Earlier this month, as news of two prospective COVID-19 vaccines began to go from a possibility to a reality, an interactive module offered by The New York Times, "Find Your Place in the Vaccine Line," allowed people to get a sense of where they would stand in the line to get vaccinated against the virus, when vaccines became available.
A teacher in Oregon plugged her information into the module, which asks people about their age, profession and where they live and COVID health risk. The module shared that she was behind 1.7 million others in Oregon to receive the vaccine. Her ex-husband, meanwhile, designs fire sprinkler systems. When he plugged his information in, it revealed that he was behind 1.6 million others—essentially ahead of the teacher by 100,000 people. Neither have health risks. Both were behind health care workers, nursing home residents, first responders, those with health risks, and "other elderly," with teachers falling behind "other essential workers."
While the module is only an estimate for a vaccine rollout that is going to require massive coordination and education on a global scale, it's troubling to hear that a teacher who continues to see students lose interest and struggle academically and mentally due to distance learning is ostensibly prioritized below a person whose job lends itself to independent work via computer.

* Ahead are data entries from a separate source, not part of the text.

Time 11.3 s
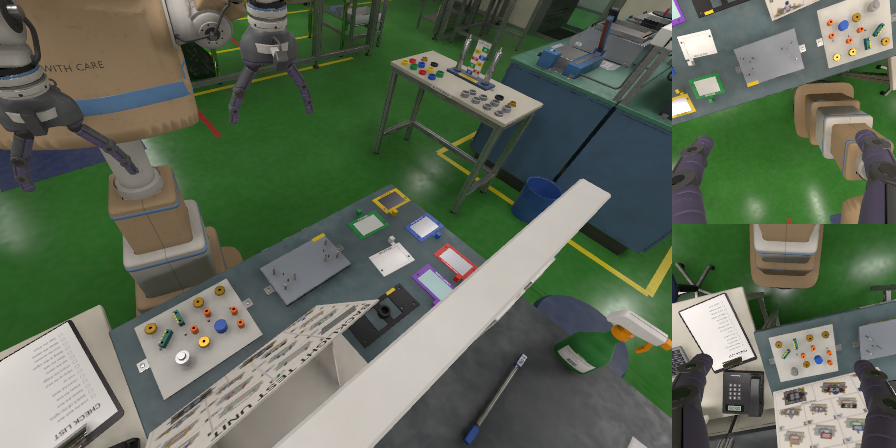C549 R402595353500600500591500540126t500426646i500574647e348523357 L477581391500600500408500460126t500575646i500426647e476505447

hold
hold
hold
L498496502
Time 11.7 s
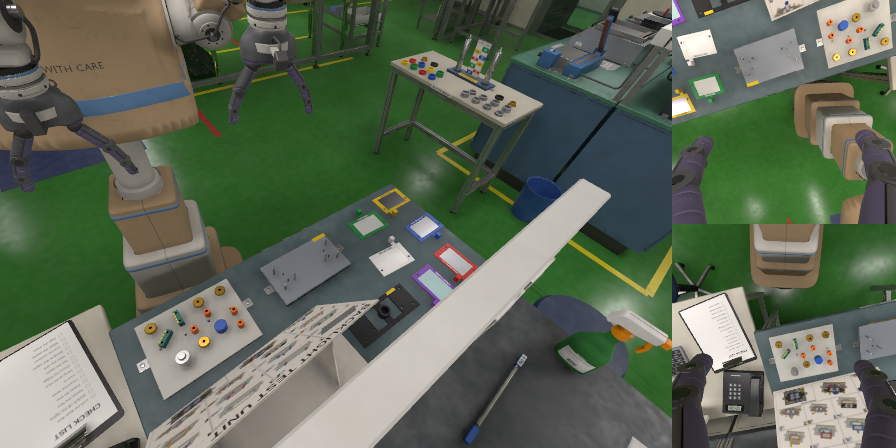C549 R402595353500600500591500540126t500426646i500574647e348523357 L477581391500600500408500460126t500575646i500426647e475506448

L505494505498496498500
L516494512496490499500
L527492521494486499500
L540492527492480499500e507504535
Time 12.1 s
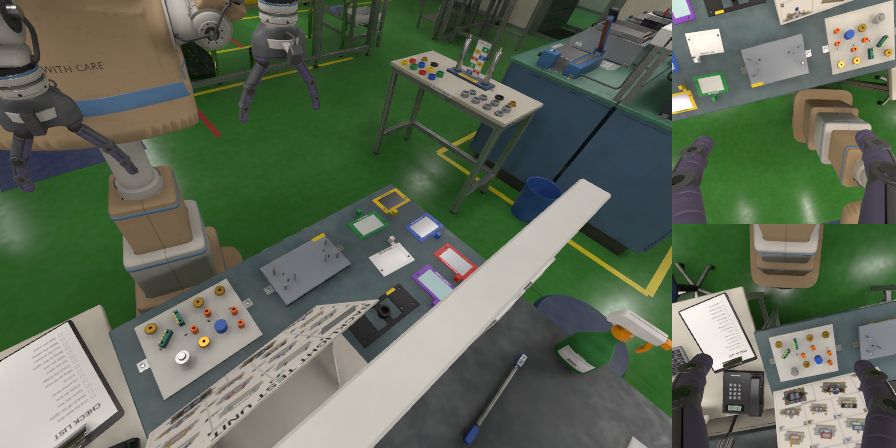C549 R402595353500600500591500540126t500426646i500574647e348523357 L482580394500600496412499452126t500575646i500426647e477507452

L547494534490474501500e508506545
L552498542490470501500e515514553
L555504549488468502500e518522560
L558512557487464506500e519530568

The devil is in the details, as they say—and right now, the details are few about who gets the vaccine after health care workers and nursing homes.

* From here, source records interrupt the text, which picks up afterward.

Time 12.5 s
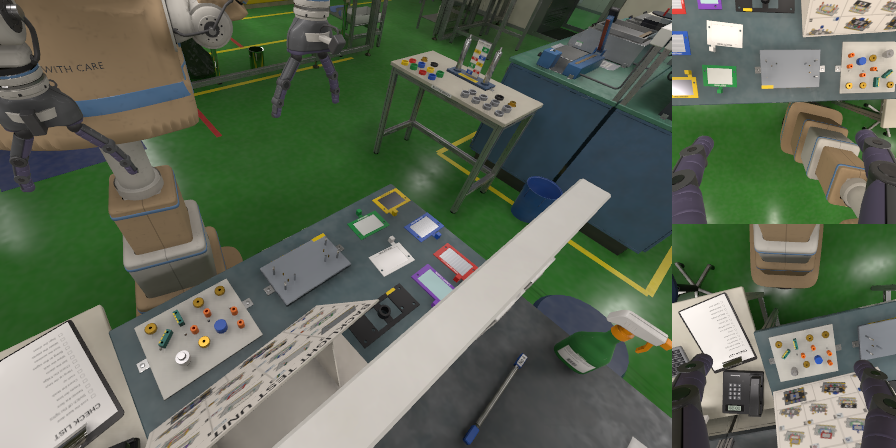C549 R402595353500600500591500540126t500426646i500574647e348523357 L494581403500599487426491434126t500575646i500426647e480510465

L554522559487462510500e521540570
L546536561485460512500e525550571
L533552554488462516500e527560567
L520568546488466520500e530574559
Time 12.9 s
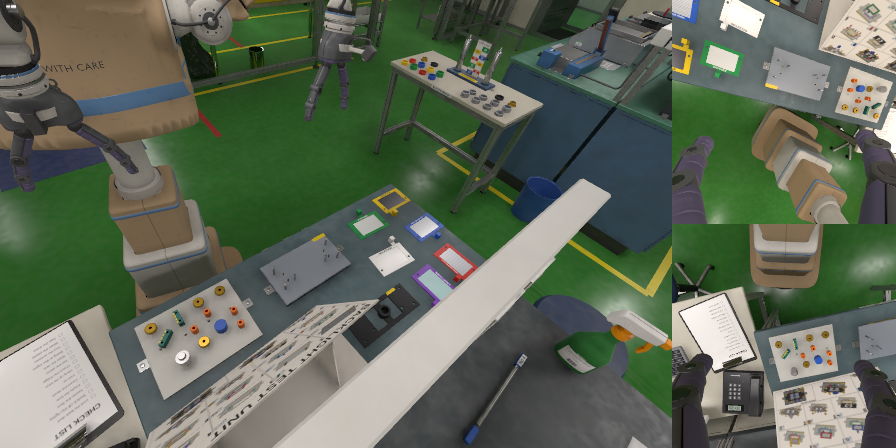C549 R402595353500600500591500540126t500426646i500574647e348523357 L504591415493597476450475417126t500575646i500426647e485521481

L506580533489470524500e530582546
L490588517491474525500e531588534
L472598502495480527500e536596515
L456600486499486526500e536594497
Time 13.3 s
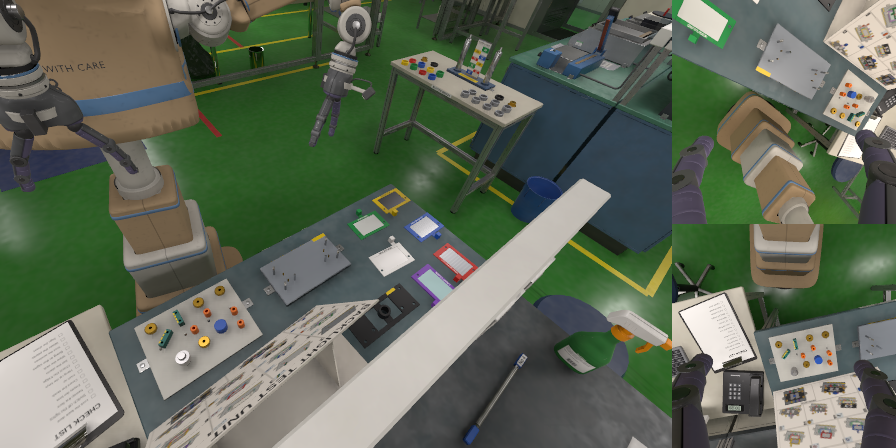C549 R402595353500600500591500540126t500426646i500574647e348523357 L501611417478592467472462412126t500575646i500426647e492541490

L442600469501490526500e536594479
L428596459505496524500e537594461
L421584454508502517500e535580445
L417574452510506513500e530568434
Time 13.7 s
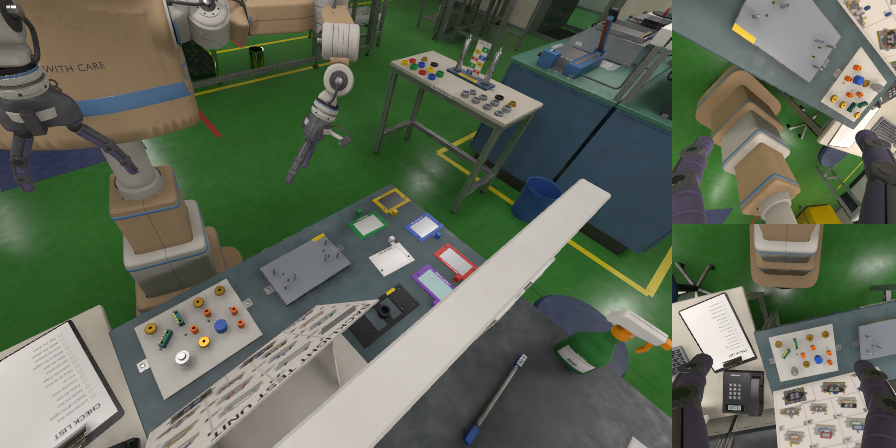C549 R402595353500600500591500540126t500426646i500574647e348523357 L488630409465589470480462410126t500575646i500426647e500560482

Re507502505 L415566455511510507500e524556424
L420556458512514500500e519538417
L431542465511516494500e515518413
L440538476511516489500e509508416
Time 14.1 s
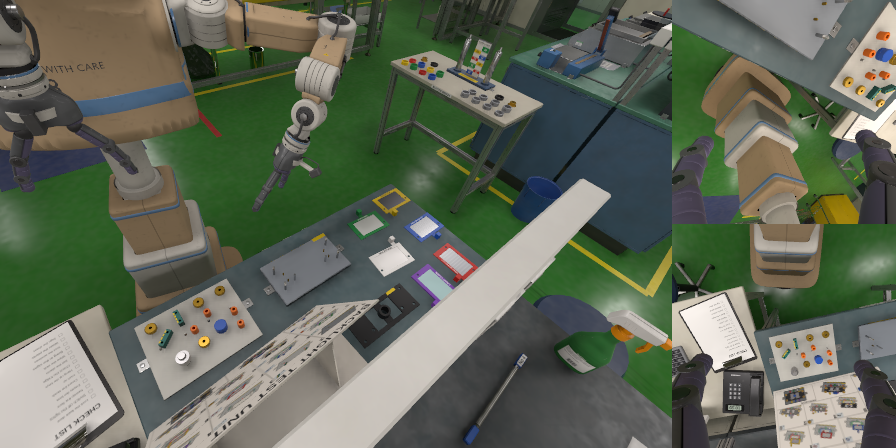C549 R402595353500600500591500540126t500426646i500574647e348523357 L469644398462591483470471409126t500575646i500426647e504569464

According to the Oregon Health Authority Dec. 14, "Priority groups in Phase 2 will be determined at a later time."
Earlier this month, a diverse group of elected officials in Bend sent a letter to Gov. Kate Brown, urging her to reopen schools in January, and to consider the negative impacts that an entire year of distance learning is having on local kids. Our community has varied opinions on whether to get kids back into school buildings, based on their varying levels of concern about the virus' spread and its potential for harm against the negative ripple effects to the rest of the community. However; much of that conversation was framed during a time when vaccinations—now beginning to be distributed in Oregon and the rest of the United States—were not yet a reality. It is wise to first prioritize health care and nursing home workers who are exposed most frequently to the virus, and to then vaccinate the people whose lives are most in jeopardy should they contract it. But after that, there lies a gray zone where state leaders have the opportunity to weigh the broad impacts of the virus—the economic ones, the educational ones and the health-risk ones, all—to determine who goes after that.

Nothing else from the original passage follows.